France: le président de l’Assemblée nationale mis en examen par un tribunal

En France le président de l’Assemblée Nationale a été mis en examen pour «prise illégale d’intérêts» dans l’affaire immobilière des Mutuelles de Bretagne. Selon les médias étrangers, cette évolution ne dérangerait en rien Richard Ferrand dans l’exercice de ses fonctions.

Près de 15 heures passés au tribunal de grande instance de Lille et, à la fin, «les trois juges d’instruction saisis du dossier ont décidé de mettre en examen Richard Ferrand pour prise illégale d’intérêts» dans l’affaire immobilière des Mutuelles de Bretagne, a annoncé à l’AFP le parquet de Lille dans la nuit du 11 au 12 septembre. Le chef du parlement français a, dans la foulée pris «acte de cette mesure procédurale qui va lui permettre de pouvoir se défendre dans ce dossier». Il a assuré «rester serein sur l’issue de la procédure, au regard du classement sans suite de l’ensemble des griefs de la première plainte» en octobre 2017, «d’autant plus qu’aucun élément nouveau n’a été versé à ce dossier dans lequel il n’y a ni préjudice, ni victime».

L’affaire immobilière des Mutuelles de Bretagne

Attendue depuis des mois, l’audition libre du président de l’Assemblée nationale, que l’immunité parlementaire n’empêche pas, a débuté en milieu de matinée pour s’achever vers 0h30. L’affaire des Mutuelles de Bretagne avait conduit ce fidèle de la première heure d’Emmanuel Macron à quitter le gouvernement en juin 2017. A peine nommé ministre de la Cohésion des territoires, il avait été épinglé par Le Canard enchaîné qui avait révélé qu’en 2011 les Mutuelles de Bretagne, qu’il dirigeait alors, avaient décidé de louer des locaux commerciaux appartenant à sa compagne. Le principal intéressé conteste toute irrégularité.

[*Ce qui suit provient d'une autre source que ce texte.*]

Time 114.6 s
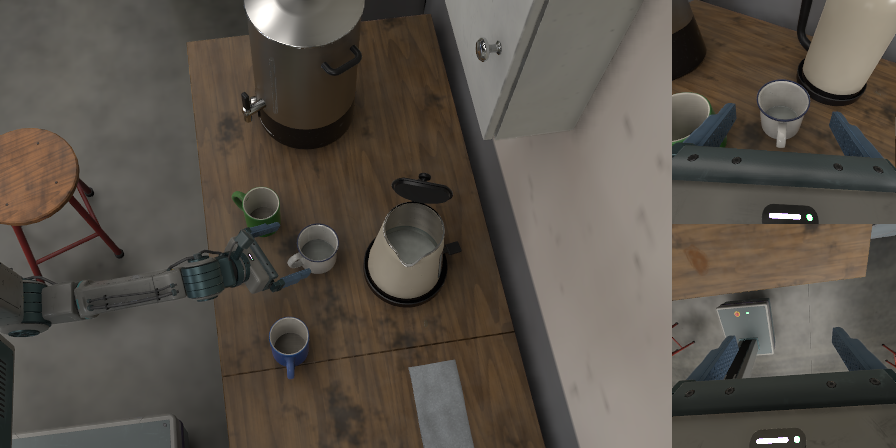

Le procureur de Brest avait ouvert une enquête préliminaire en juin 2017, classée sans suite en octobre. Il avait invoqué la prescription s’agissant d’un éventuel délit de prise illégale d’intérêts et jugé que les infractions d’abus de confiance et d’escroquerie n’étaient «pas constituées». L’association anti-corruption Anticor avait alors déposé une seconde plainte avec constitution de partie civile. Invitée ce 12 septembre sur Europe 1, la porte-parole du gouvernement, Sibeth Ndiaye, a expliqué qu’il était «logique» que le président de la République «conserve toute sa confiance» à Richard Ferrand après sa mise en examen. Elle précise que Richard Ferrand était un homme loyal.